For once in his screwy life, old Brown was generous. He told Mr. Marks to draw his salary up to the day he had left, and he added ten pounds to it over and above.
During that visit I paid to Miss Deveen’s in London, when Tod was with the Whitneys, and Helen made her first curtsey to the Queen, and we discovered the ill-doings of that syren, Mademoiselle Sophie Chalk, I saw Marks. Mrs.

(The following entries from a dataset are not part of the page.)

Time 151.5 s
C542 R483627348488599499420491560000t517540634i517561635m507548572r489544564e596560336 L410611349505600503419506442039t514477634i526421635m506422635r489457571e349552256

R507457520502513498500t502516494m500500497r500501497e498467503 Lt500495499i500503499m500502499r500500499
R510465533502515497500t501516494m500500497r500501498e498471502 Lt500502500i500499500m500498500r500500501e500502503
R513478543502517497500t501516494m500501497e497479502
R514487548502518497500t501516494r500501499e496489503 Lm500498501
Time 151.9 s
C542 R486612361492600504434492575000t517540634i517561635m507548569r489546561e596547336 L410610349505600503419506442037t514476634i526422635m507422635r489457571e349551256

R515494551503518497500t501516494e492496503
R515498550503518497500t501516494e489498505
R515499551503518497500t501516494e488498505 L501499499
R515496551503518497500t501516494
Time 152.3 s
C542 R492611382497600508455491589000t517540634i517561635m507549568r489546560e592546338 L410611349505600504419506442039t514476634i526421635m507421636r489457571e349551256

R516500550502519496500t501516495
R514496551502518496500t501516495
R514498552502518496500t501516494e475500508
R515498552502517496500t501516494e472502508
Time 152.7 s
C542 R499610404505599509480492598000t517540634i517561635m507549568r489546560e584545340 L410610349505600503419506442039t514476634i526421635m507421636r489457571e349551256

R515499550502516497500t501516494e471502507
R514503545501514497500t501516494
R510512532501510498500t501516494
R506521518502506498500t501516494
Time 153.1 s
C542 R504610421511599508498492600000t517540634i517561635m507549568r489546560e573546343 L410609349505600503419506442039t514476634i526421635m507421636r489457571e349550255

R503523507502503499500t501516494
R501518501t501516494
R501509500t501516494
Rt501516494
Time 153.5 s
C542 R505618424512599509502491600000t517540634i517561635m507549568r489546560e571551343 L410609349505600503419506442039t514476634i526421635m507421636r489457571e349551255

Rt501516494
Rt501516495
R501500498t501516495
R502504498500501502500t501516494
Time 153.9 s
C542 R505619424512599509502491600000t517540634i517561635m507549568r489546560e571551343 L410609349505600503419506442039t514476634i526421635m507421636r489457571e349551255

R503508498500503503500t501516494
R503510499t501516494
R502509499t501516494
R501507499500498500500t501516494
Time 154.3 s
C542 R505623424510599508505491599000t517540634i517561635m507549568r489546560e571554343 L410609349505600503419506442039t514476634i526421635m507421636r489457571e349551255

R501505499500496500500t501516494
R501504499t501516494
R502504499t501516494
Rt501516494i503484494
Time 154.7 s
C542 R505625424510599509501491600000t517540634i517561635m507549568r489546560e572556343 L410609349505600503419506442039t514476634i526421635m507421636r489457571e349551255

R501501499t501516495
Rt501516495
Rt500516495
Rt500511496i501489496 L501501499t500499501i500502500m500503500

Todhetley had given me two or three commissions, as may be remembered: one amongst them was to call in Pimlico, and see how Marks was getting on.
Accordingly I went. We had heard nothing, you must understand, of what I have told above, and did not know but he was still in his situation. It was a showery day in April: just a twelvemonth, by the way, since his visit to us at Dyke Manor. I found the house out readily; it was near Ebury Street; and I knocked. A young lad opened the door, and asked me to walk into the parlour.
“You are Mr. Marks’s son,” I said, rubbing my feet on the mat: “I can tell by the likeness. What’s your name?”
“William. Papa’s is James.”
“Yes, I know.”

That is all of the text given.